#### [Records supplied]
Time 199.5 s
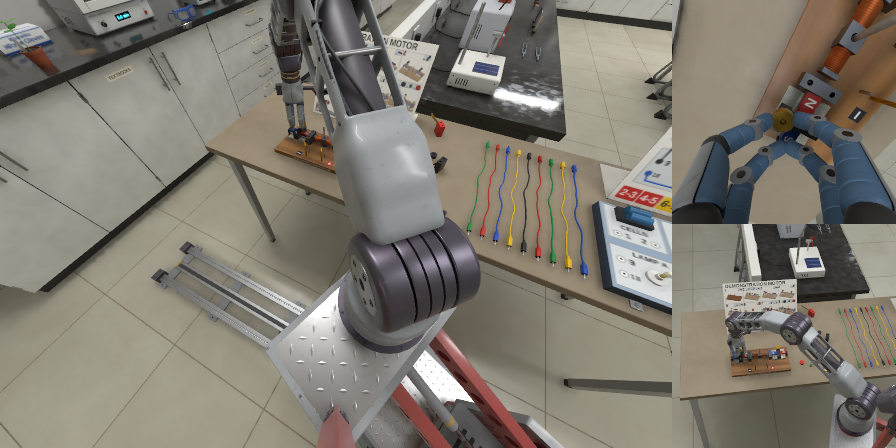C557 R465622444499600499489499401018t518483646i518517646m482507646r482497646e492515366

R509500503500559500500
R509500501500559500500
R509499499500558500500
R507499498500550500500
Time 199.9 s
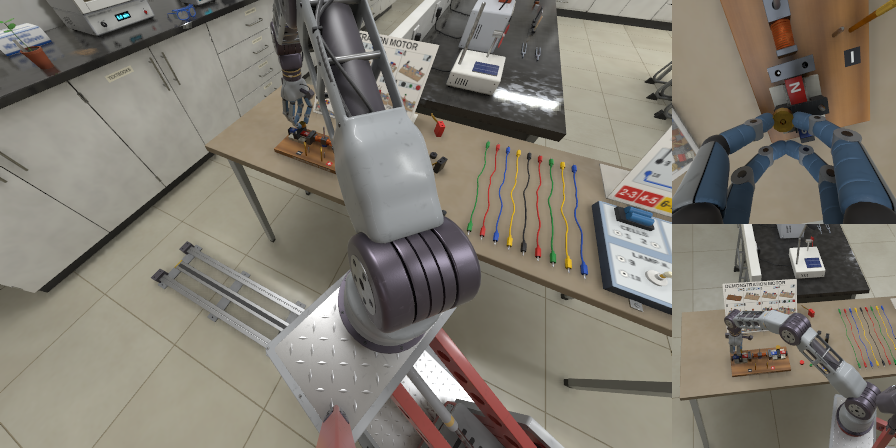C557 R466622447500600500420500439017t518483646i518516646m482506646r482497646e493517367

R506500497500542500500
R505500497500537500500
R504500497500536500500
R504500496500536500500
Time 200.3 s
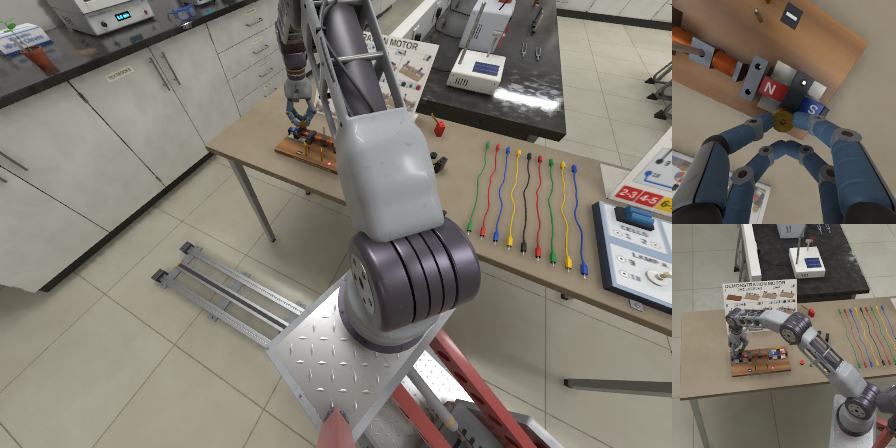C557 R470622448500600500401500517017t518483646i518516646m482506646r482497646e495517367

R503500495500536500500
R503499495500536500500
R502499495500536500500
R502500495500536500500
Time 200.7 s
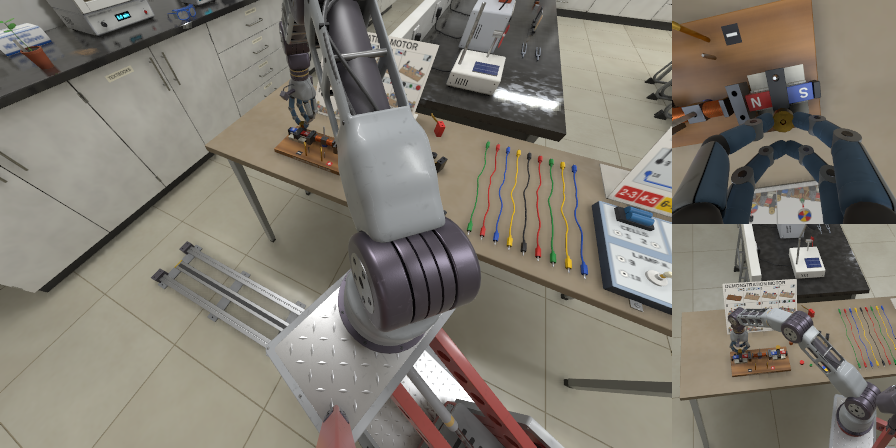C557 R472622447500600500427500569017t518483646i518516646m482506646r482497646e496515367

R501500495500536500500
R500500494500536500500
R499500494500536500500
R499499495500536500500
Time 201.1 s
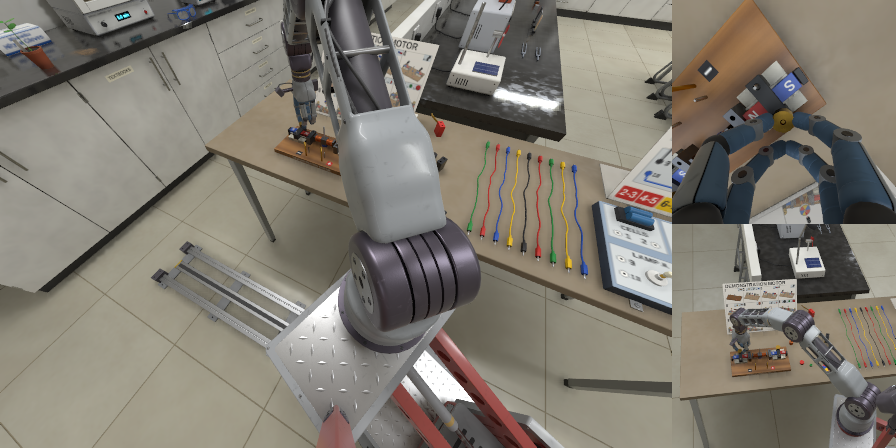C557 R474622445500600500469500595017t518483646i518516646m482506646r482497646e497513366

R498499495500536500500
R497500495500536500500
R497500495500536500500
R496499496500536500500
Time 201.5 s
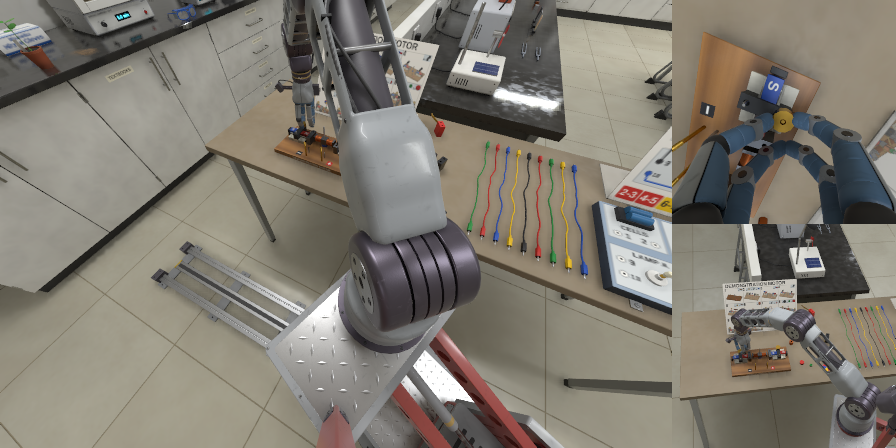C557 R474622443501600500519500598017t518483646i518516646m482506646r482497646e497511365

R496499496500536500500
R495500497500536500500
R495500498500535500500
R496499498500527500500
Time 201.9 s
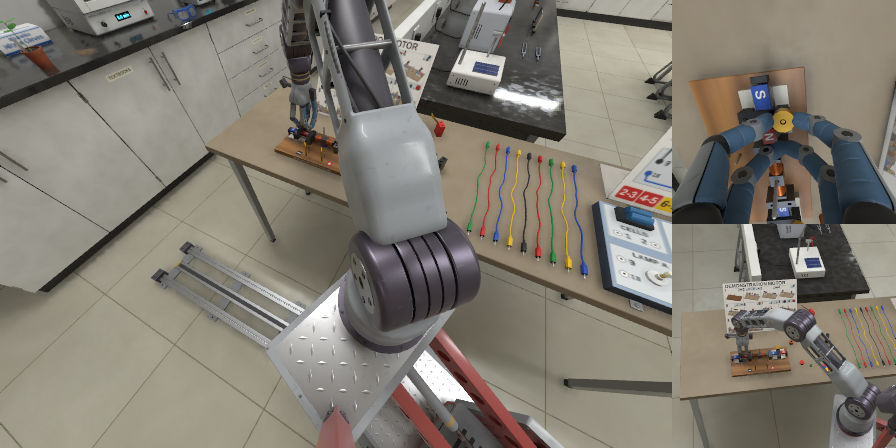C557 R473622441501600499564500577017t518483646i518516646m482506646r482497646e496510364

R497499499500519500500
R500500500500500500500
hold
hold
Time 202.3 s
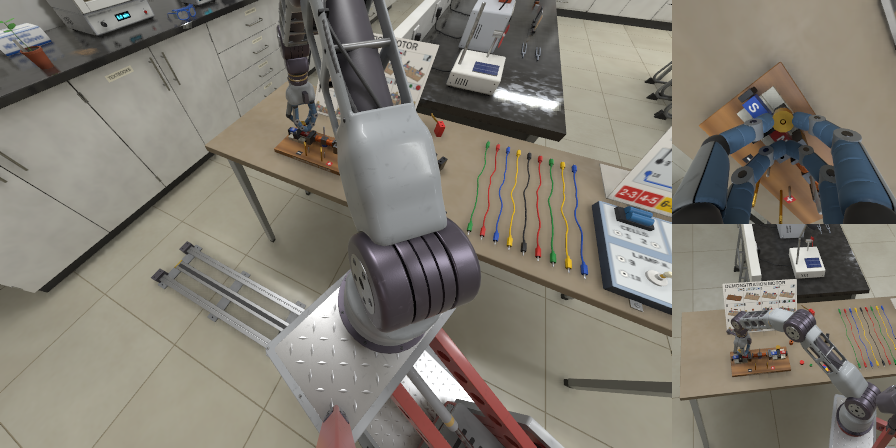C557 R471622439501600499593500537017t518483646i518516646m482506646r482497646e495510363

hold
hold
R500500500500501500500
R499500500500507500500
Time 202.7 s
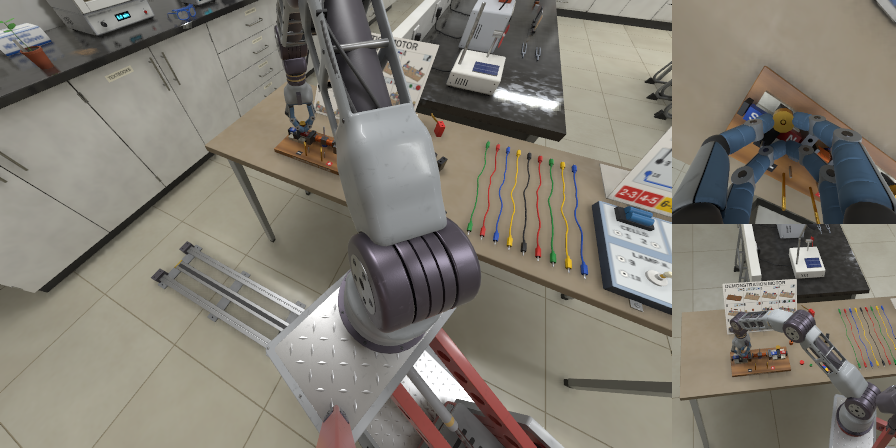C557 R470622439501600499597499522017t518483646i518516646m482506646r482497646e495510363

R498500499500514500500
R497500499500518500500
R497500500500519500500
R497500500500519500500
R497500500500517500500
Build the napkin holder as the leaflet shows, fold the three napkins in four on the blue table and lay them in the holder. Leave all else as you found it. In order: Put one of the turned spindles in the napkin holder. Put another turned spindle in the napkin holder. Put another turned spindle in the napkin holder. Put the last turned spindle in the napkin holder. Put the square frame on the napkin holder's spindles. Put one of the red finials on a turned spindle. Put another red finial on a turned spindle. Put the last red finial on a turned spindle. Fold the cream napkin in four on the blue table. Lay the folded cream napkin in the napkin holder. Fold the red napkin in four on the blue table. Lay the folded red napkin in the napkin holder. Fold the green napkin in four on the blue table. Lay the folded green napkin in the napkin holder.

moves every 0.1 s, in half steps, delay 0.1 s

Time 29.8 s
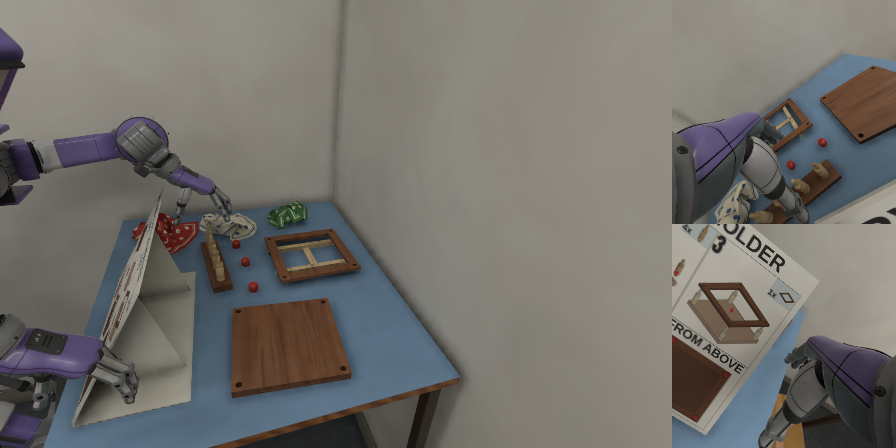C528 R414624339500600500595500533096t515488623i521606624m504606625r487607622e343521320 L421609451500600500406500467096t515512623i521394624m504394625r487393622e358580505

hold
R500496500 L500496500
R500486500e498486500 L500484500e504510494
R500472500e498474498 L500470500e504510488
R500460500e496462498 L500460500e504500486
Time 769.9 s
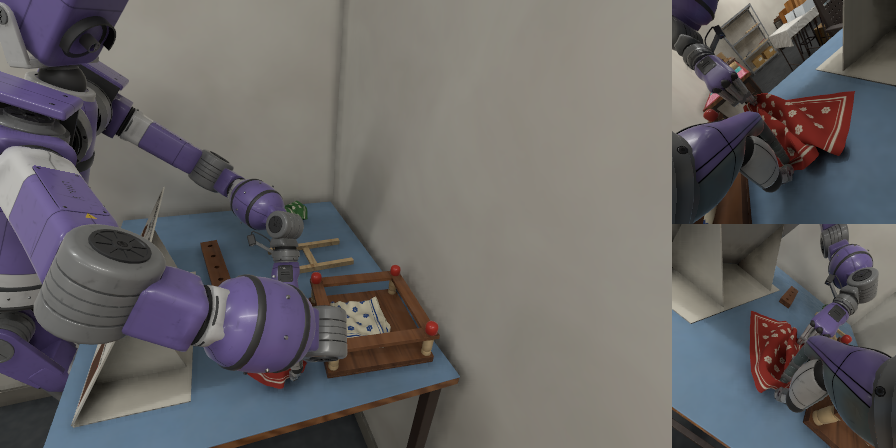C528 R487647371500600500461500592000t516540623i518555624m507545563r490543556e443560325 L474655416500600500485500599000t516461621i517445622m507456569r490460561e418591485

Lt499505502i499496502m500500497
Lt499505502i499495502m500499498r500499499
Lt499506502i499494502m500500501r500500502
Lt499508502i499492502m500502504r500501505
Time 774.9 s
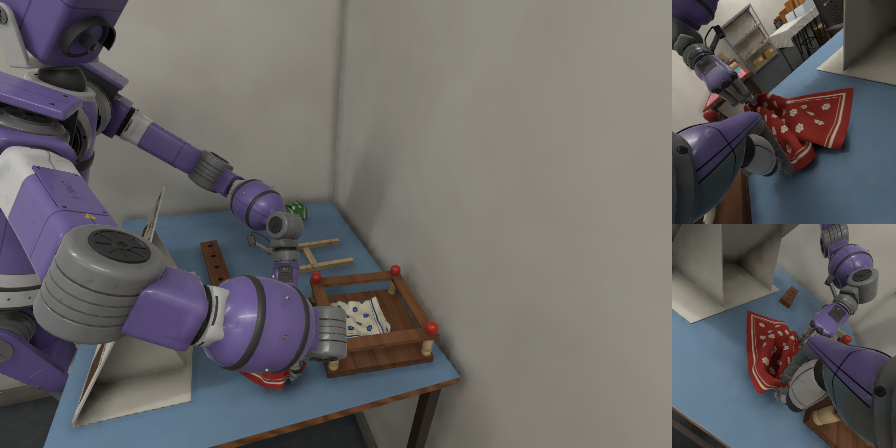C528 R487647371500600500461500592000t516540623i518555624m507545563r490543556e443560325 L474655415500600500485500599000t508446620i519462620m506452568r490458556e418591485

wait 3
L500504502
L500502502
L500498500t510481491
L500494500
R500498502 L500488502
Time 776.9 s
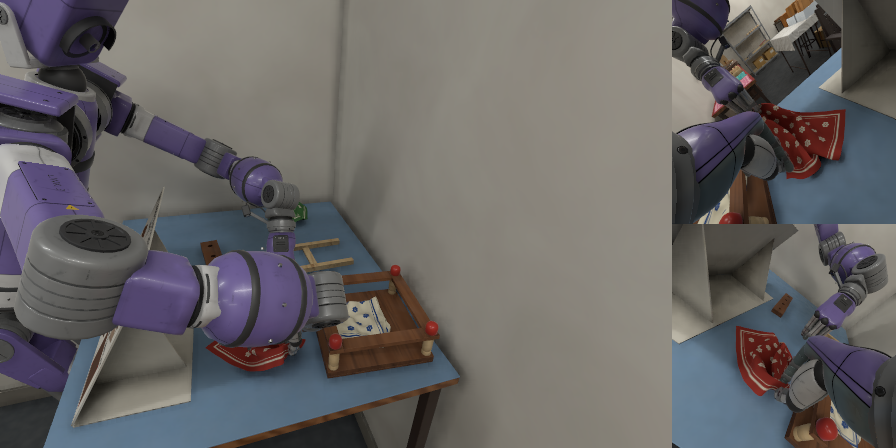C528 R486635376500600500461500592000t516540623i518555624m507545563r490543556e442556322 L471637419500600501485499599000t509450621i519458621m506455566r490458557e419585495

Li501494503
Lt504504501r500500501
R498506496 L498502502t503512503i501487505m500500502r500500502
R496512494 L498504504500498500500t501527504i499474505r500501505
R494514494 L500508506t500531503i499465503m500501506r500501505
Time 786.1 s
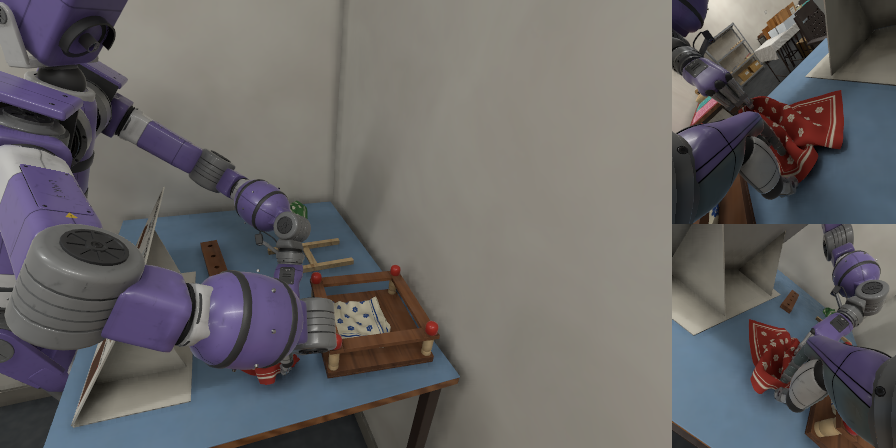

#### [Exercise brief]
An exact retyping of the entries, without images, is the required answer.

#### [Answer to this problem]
Time 199.5 s
C557 R465622444499600499489499401018t518483646i518517646m482507646r482497646e492515366

R509500503500559500500
R509500501500559500500
R509499499500558500500
R507499498500550500500
Time 199.9 s
C557 R466622447500600500420500439017t518483646i518516646m482506646r482497646e493517367

R506500497500542500500
R505500497500537500500
R504500497500536500500
R504500496500536500500
Time 200.3 s
C557 R470622448500600500401500517017t518483646i518516646m482506646r482497646e495517367

R503500495500536500500
R503499495500536500500
R502499495500536500500
R502500495500536500500
Time 200.7 s
C557 R472622447500600500427500569017t518483646i518516646m482506646r482497646e496515367

R501500495500536500500
R500500494500536500500
R499500494500536500500
R499499495500536500500
Time 201.1 s
C557 R474622445500600500469500595017t518483646i518516646m482506646r482497646e497513366

R498499495500536500500
R497500495500536500500
R497500495500536500500
R496499496500536500500
Time 201.5 s
C557 R474622443501600500519500598017t518483646i518516646m482506646r482497646e497511365

R496499496500536500500
R495500497500536500500
R495500498500535500500
R496499498500527500500
Time 201.9 s
C557 R473622441501600499564500577017t518483646i518516646m482506646r482497646e496510364

R497499499500519500500
R500500500500500500500
hold
hold
Time 202.3 s
C557 R471622439501600499593500537017t518483646i518516646m482506646r482497646e495510363

hold
hold
R500500500500501500500
R499500500500507500500
Time 202.7 s
C557 R470622439501600499597499522017t518483646i518516646m482506646r482497646e495510363

R498500499500514500500
R497500499500518500500
R497500500500519500500
R497500500500519500500
R497500500500517500500
Build the napkin holder as the leaflet shows, fold the three napkins in four on the blue table and lay them in the holder. Leave all else as you found it. In order: Put one of the turned spindles in the napkin holder. Put another turned spindle in the napkin holder. Put another turned spindle in the napkin holder. Put the last turned spindle in the napkin holder. Put the square frame on the napkin holder's spindles. Put one of the red finials on a turned spindle. Put another red finial on a turned spindle. Put the last red finial on a turned spindle. Fold the cream napkin in four on the blue table. Lay the folded cream napkin in the napkin holder. Fold the red napkin in four on the blue table. Lay the folded red napkin in the napkin holder. Fold the green napkin in four on the blue table. Lay the folded green napkin in the napkin holder.

moves every 0.1 s, in half steps, delay 0.1 s

Time 29.8 s
C528 R414624339500600500595500533096t515488623i521606624m504606625r487607622e343521320 L421609451500600500406500467096t515512623i521394624m504394625r487393622e358580505

hold
R500496500 L500496500
R500486500e498486500 L500484500e504510494
R500472500e498474498 L500470500e504510488
R500460500e496462498 L500460500e504500486
Time 769.9 s
C528 R487647371500600500461500592000t516540623i518555624m507545563r490543556e443560325 L474655416500600500485500599000t516461621i517445622m507456569r490460561e418591485

Lt499505502i499496502m500500497
Lt499505502i499495502m500499498r500499499
Lt499506502i499494502m500500501r500500502
Lt499508502i499492502m500502504r500501505
Time 774.9 s
C528 R487647371500600500461500592000t516540623i518555624m507545563r490543556e443560325 L474655415500600500485500599000t508446620i519462620m506452568r490458556e418591485

wait 3
L500504502
L500502502
L500498500t510481491
L500494500
R500498502 L500488502
Time 776.9 s
C528 R486635376500600500461500592000t516540623i518555624m507545563r490543556e442556322 L471637419500600501485499599000t509450621i519458621m506455566r490458557e419585495

Li501494503
Lt504504501r500500501
R498506496 L498502502t503512503i501487505m500500502r500500502
R496512494 L498504504500498500500t501527504i499474505r500501505
R494514494 L500508506t500531503i499465503m500501506r500501505
Time 786.1 s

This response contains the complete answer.